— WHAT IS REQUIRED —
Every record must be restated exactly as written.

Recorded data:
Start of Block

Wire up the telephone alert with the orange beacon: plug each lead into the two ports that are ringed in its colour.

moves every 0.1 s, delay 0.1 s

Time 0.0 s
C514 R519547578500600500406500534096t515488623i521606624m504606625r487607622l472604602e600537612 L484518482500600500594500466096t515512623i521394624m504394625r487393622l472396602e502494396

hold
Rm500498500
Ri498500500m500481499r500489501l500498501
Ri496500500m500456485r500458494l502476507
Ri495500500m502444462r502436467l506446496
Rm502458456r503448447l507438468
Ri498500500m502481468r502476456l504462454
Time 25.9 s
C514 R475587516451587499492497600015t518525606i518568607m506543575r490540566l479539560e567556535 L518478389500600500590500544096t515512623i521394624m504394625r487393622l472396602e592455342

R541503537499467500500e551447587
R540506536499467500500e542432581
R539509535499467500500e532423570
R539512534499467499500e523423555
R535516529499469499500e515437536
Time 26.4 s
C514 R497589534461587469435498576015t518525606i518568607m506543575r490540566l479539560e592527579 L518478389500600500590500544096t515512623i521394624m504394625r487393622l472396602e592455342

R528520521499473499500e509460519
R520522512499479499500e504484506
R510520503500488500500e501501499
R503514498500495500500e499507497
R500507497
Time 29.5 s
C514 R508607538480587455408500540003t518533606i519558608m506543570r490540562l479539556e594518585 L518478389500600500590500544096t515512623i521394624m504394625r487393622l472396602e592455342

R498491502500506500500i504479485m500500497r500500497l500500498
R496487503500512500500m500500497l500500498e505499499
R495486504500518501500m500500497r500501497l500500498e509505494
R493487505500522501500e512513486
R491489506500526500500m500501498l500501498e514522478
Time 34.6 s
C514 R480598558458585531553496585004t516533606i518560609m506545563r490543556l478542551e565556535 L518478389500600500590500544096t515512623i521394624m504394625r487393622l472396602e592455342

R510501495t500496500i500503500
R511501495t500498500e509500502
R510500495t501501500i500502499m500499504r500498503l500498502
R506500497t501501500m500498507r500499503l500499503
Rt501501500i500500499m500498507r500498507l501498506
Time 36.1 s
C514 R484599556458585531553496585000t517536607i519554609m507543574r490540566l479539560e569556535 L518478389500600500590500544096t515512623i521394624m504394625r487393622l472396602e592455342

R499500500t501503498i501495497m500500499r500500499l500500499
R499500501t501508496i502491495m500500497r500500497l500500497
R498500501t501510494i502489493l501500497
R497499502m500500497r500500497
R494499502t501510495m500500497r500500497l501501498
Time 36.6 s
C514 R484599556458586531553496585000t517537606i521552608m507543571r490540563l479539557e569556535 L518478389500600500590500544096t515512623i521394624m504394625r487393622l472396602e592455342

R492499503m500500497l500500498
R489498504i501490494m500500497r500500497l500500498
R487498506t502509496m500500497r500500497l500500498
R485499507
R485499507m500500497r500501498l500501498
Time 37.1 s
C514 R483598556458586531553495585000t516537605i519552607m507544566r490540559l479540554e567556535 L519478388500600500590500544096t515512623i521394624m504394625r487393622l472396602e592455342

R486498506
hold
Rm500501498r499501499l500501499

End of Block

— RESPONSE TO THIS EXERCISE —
Wire up the telephone alert with the orange beacon: plug each lead into the two ports that are ringed in its colour.

moves every 0.1 s, delay 0.1 s

Time 0.0 s
C514 R519547578500600500406500534096t515488623i521606624m504606625r487607622l472604602e600537612 L484518482500600500594500466096t515512623i521394624m504394625r487393622l472396602e502494396

hold
Rm500498500
Ri498500500m500481499r500489501l500498501
Ri496500500m500456485r500458494l502476507
Ri495500500m502444462r502436467l506446496
Rm502458456r503448447l507438468
Ri498500500m502481468r502476456l504462454
Time 25.9 s
C514 R475587516451587499492497600015t518525606i518568607m506543575r490540566l479539560e567556535 L518478389500600500590500544096t515512623i521394624m504394625r487393622l472396602e592455342

R541503537499467500500e551447587
R540506536499467500500e542432581
R539509535499467500500e532423570
R539512534499467499500e523423555
R535516529499469499500e515437536
Time 26.4 s
C514 R497589534461587469435498576015t518525606i518568607m506543575r490540566l479539560e592527579 L518478389500600500590500544096t515512623i521394624m504394625r487393622l472396602e592455342

R528520521499473499500e509460519
R520522512499479499500e504484506
R510520503500488500500e501501499
R503514498500495500500e499507497
R500507497
Time 29.5 s
C514 R508607538480587455408500540003t518533606i519558608m506543570r490540562l479539556e594518585 L518478389500600500590500544096t515512623i521394624m504394625r487393622l472396602e592455342

R498491502500506500500i504479485m500500497r500500497l500500498
R496487503500512500500m500500497l500500498e505499499
R495486504500518501500m500500497r500501497l500500498e509505494
R493487505500522501500e512513486
R491489506500526500500m500501498l500501498e514522478
Time 34.6 s
C514 R480598558458585531553496585004t516533606i518560609m506545563r490543556l478542551e565556535 L518478389500600500590500544096t515512623i521394624m504394625r487393622l472396602e592455342

R510501495t500496500i500503500
R511501495t500498500e509500502
R510500495t501501500i500502499m500499504r500498503l500498502
R506500497t501501500m500498507r500499503l500499503
Rt501501500i500500499m500498507r500498507l501498506
Time 36.1 s
C514 R484599556458585531553496585000t517536607i519554609m507543574r490540566l479539560e569556535 L518478389500600500590500544096t515512623i521394624m504394625r487393622l472396602e592455342

R499500500t501503498i501495497m500500499r500500499l500500499
R499500501t501508496i502491495m500500497r500500497l500500497
R498500501t501510494i502489493l501500497
R497499502m500500497r500500497
R494499502t501510495m500500497r500500497l501501498
Time 36.6 s
C514 R484599556458586531553496585000t517537606i521552608m507543571r490540563l479539557e569556535 L518478389500600500590500544096t515512623i521394624m504394625r487393622l472396602e592455342

R492499503m500500497l500500498
R489498504i501490494m500500497r500500497l500500498
R487498506t502509496m500500497r500500497l500500498
R485499507
R485499507m500500497r500501498l500501498
Time 37.1 s
C514 R483598556458586531553495585000t516537605i519552607m507544566r490540559l479540554e567556535 L519478388500600500590500544096t515512623i521394624m504394625r487393622l472396602e592455342

R486498506
hold
Rm500501498r499501499l500501499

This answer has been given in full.